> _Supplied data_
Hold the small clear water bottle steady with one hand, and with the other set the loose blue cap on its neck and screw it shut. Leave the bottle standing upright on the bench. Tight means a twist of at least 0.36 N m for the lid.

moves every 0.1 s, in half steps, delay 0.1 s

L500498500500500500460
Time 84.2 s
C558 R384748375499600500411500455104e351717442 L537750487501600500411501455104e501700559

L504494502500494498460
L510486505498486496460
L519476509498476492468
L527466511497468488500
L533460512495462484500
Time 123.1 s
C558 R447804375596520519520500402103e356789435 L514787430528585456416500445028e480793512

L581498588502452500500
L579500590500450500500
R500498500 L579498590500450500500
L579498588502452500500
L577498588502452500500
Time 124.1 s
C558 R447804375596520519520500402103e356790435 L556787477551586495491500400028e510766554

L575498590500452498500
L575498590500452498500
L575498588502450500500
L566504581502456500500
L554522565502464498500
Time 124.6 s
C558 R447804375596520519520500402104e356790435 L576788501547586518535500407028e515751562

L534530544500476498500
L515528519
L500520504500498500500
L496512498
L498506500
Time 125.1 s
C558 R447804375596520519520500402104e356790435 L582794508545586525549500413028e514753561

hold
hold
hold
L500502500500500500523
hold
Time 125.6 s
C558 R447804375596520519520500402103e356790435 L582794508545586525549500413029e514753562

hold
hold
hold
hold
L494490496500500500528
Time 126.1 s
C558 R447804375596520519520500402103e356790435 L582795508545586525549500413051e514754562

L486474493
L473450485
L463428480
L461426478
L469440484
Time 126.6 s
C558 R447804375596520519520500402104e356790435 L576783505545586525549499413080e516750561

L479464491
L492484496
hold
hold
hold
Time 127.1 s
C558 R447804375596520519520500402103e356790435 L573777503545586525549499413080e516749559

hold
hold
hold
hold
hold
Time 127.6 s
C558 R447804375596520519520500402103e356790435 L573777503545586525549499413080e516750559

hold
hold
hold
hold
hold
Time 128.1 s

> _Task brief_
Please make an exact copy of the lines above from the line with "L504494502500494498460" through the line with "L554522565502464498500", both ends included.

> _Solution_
L504494502500494498460
L510486505498486496460
L519476509498476492468
L527466511497468488500
L533460512495462484500
Time 123.1 s
C558 R447804375596520519520500402103e356789435 L514787430528585456416500445028e480793512

L581498588502452500500
L579500590500450500500
R500498500 L579498590500450500500
L579498588502452500500
L577498588502452500500
Time 124.1 s
C558 R447804375596520519520500402103e356790435 L556787477551586495491500400028e510766554

L575498590500452498500
L575498590500452498500
L575498588502450500500
L566504581502456500500
L554522565502464498500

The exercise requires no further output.